The City of Columbia unveils a new urban canvas large scale art tapestry at Todd & Moore Sporting Goods

August 22, 2024

The City of Columbia unveiled a new large-scale urban canvas art tapestry on the south facing wall of Todd & Moore Sporting Goods on Tuesday, August 20 at 11:30 am. The new urban canvas tapestry, which is a component of the Columbia Streams Art public art program, measures 15 feet wide by 10 feet tall, and is comprised of images and artistic expressions by ten different local visual artists, poets, and jewelry designers.

Further, the City of Columbia honors Todd & Moore Sporting Goods for their 80 year anniversary of continuous retail business in Columbia. The City of Columbia also recognizes the 20’ wide by 15’ tall urban canvas which was recently unfurled in the Columbia Metropolitan Convention Center, which mirrors the original 10’ by 10’ original canvas first exhibited outside of Art Bar in The Vista in November 2022. Three more urban canvas tapestries are scheduled to be created and displayed in Columbia.

“We are placing urban canvases around the Capital City to increase discussions about public art and give more artists a platform,” said Mayor Daniel Rickenmann. “Columbia Streams Art is the City of Columbia’s avenue to continue fostering new art initiatives and investing in Columbia’s vibrant artists, and the urban canvases are just one stream of the program.”

Mayor Rickenmann discusses the impact of this public art project and public art throughout the City of Columbia

The urban canvas unveiled today is a collaboration from 10 local artists. It represents painted visual art, sculpture, jewelry design, and poetry. The artists are:

  • Columbia’s poet laureate Jennifer Bartell Boykin
  • Diane Condon
  • Wilma King
  • Tabitha Ott
  • Kristine Hartvigsen
  • Michael Cassidy
  • Lori Starnes
  • Michael Dwyer
  • Austin Sheppard
  • Anna Redwine

“I would like to take a moment to thank Mayor Rickenmann and the City of Columbia for their support of the arts and for their untiring efforts to bring all forms of art before the eyes of citizens who may not otherwise experience it,” said contributing Urban Canvas poet Kristine Hartvigsen. “I can’t express how lovely it is to be included in a project that many eyes will see. Inclusion, truly, is priceless.

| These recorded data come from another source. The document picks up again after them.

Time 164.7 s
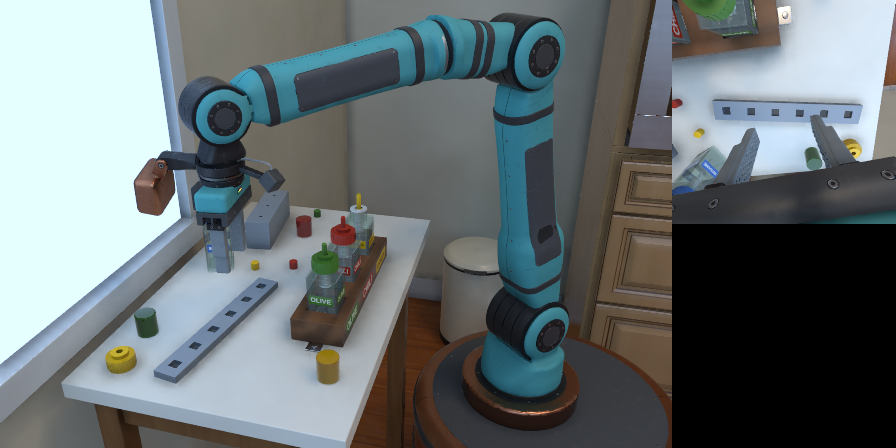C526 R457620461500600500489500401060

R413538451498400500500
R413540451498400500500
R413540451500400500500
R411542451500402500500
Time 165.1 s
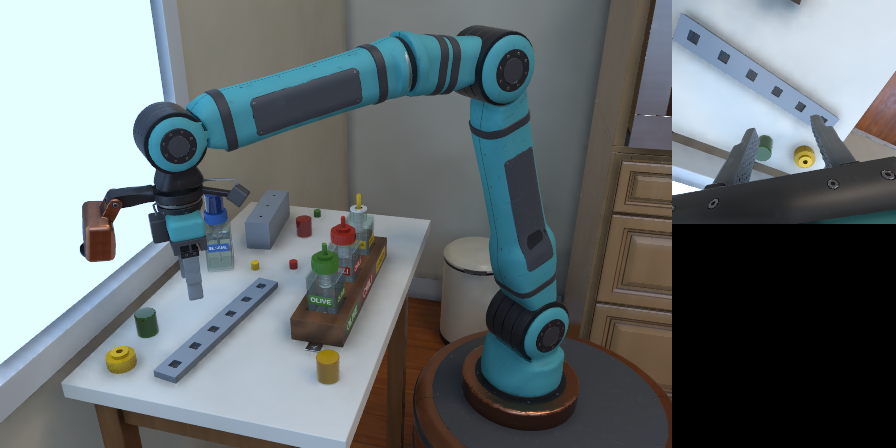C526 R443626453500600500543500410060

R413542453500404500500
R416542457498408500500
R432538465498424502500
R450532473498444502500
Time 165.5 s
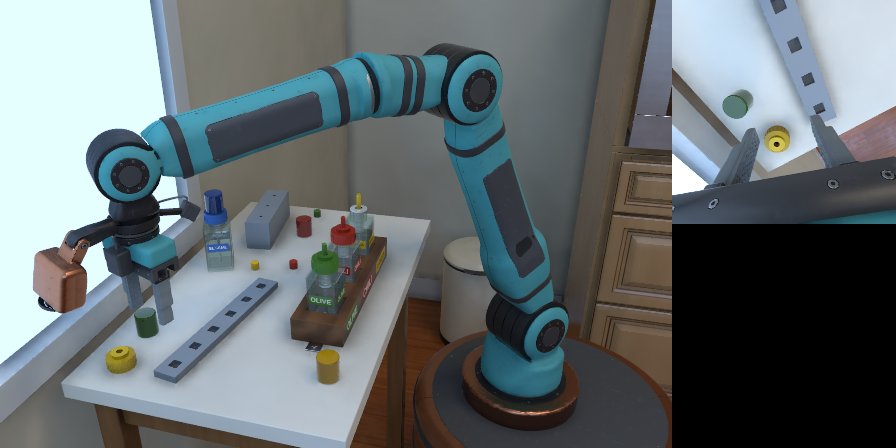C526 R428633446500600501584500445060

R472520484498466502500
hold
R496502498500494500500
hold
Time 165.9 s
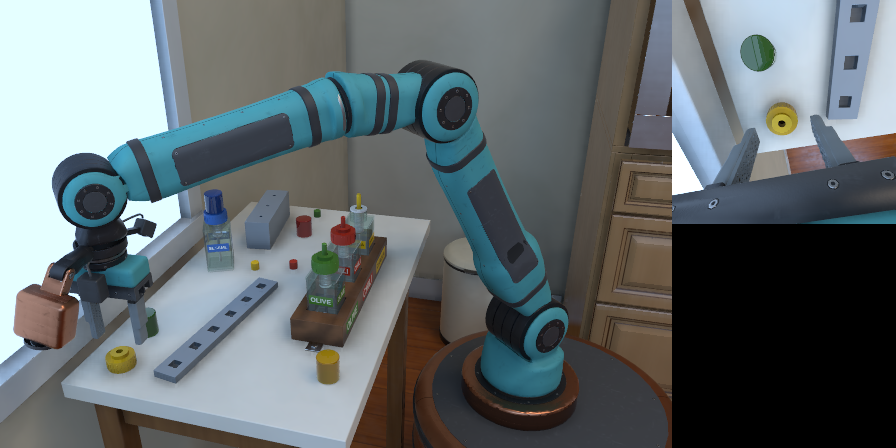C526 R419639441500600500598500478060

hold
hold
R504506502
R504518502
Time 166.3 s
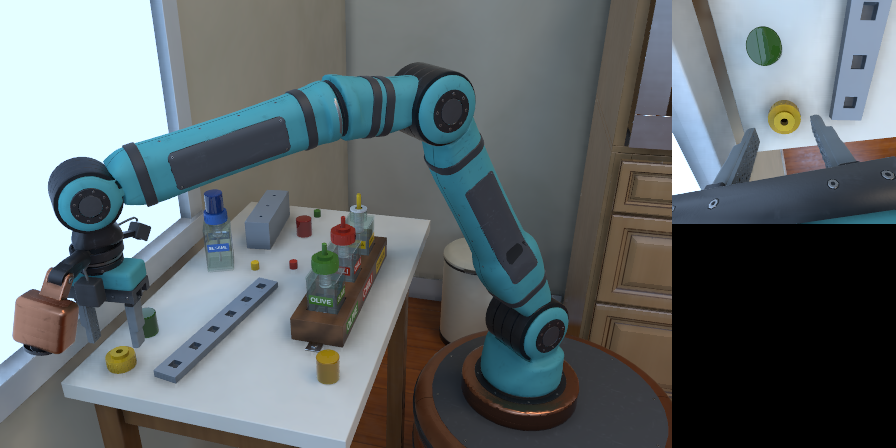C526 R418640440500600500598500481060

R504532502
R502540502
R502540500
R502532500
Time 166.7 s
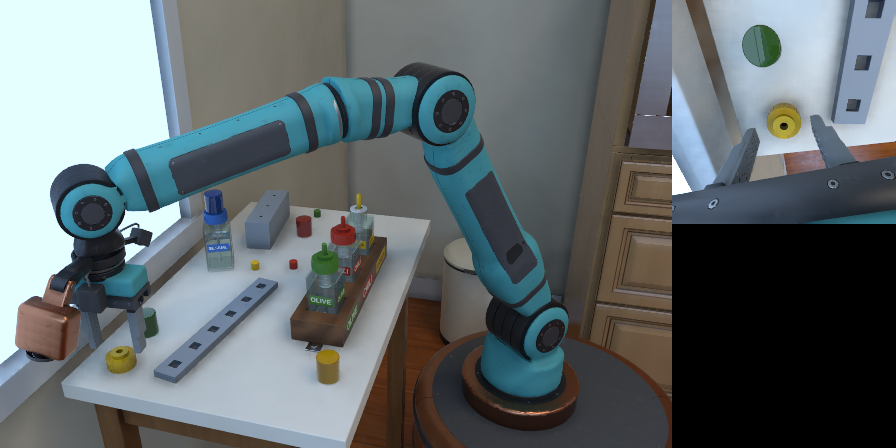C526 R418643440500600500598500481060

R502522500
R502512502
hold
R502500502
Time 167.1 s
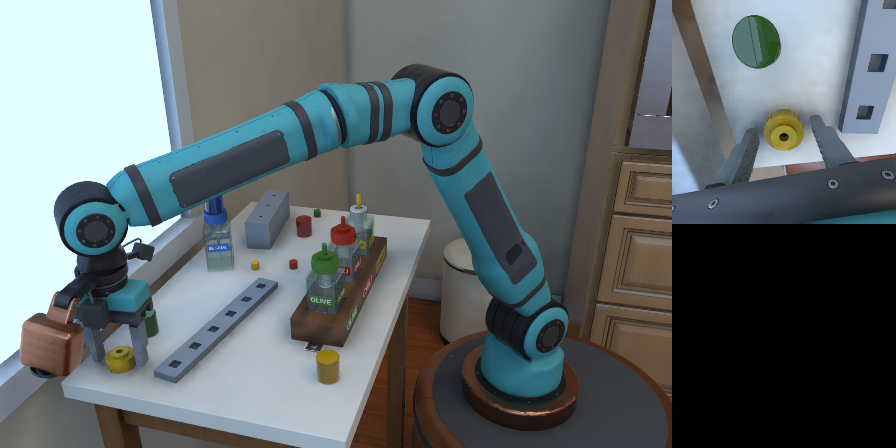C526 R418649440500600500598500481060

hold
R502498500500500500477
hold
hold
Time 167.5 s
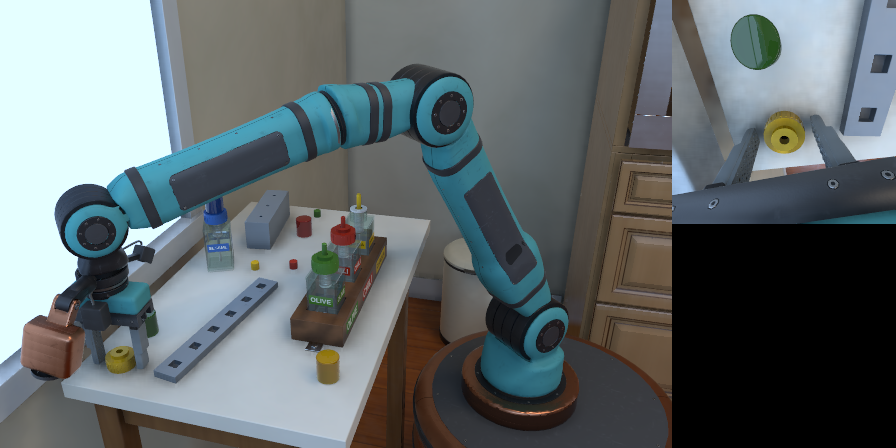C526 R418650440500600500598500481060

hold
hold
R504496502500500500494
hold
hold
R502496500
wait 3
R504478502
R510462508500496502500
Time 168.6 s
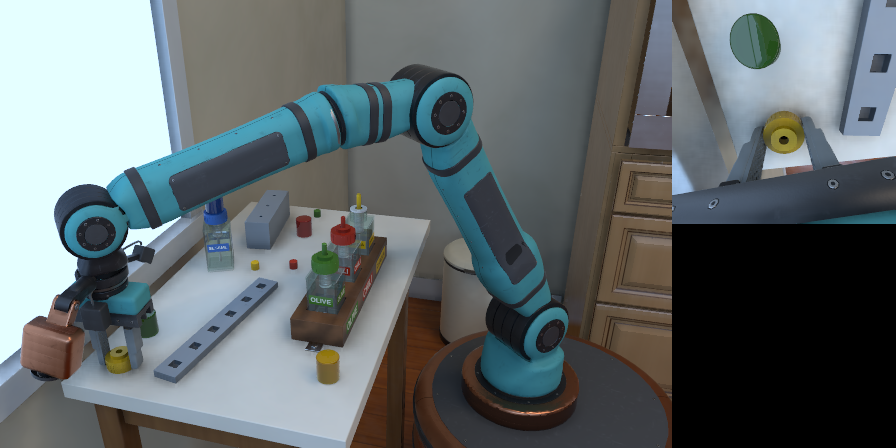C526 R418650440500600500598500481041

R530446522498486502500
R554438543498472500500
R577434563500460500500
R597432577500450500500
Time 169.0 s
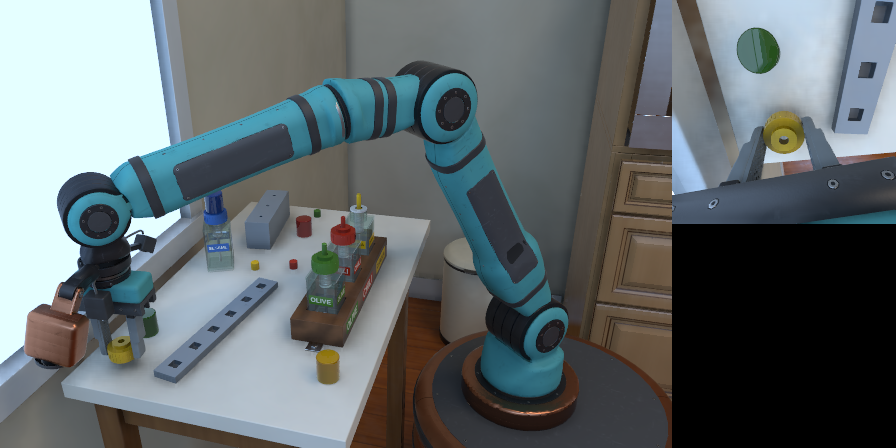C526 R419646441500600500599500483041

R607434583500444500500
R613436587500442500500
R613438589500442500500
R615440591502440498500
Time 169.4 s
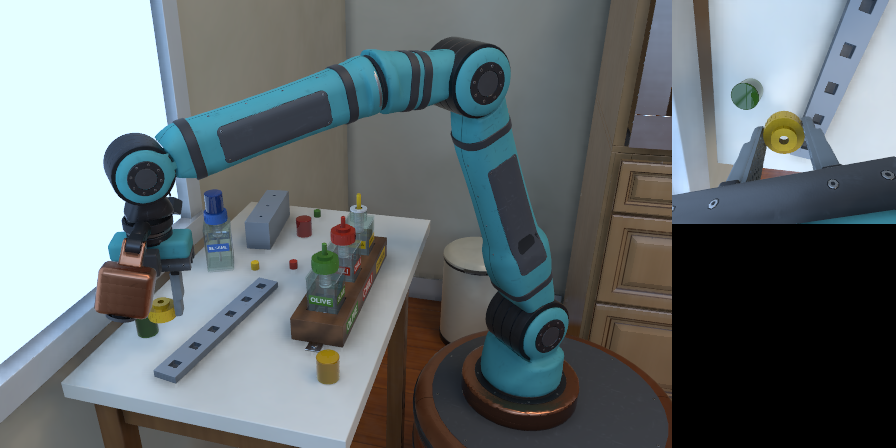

It is vital that artists, who toil daily at work that comes from deep in their souls, are seen by a city that benefits from their presence; that acknowledges their value.”

Kristine Hartvigsen, Wilma King, Stephen Chesley, Mayor Rickenmann (left to right)

The urban canvas public art tapestry was championed by Stormwater Studios artist Stephen Chesley, who with the late Columbia artist Wim Roefs, envisioned a series of large-scale, movable wall hangings which he describes as “anti-murals,” which can be hung and exhibited in a variety of citywide public exterior locations to maximize the greatest potential for viewing opportunities for the widest cross section of citizens.

“This unique urban canvas project is the culmination of work by an international group of artist including artists in our sister city Kaiserslautern, Germany through the devastation of the world wide Covid pandemic,” said Stormwater Studios artist Stephen Chesley. “This project is emblematic of good that results from perseverance and creative cooperation using the universal language of art and culture.”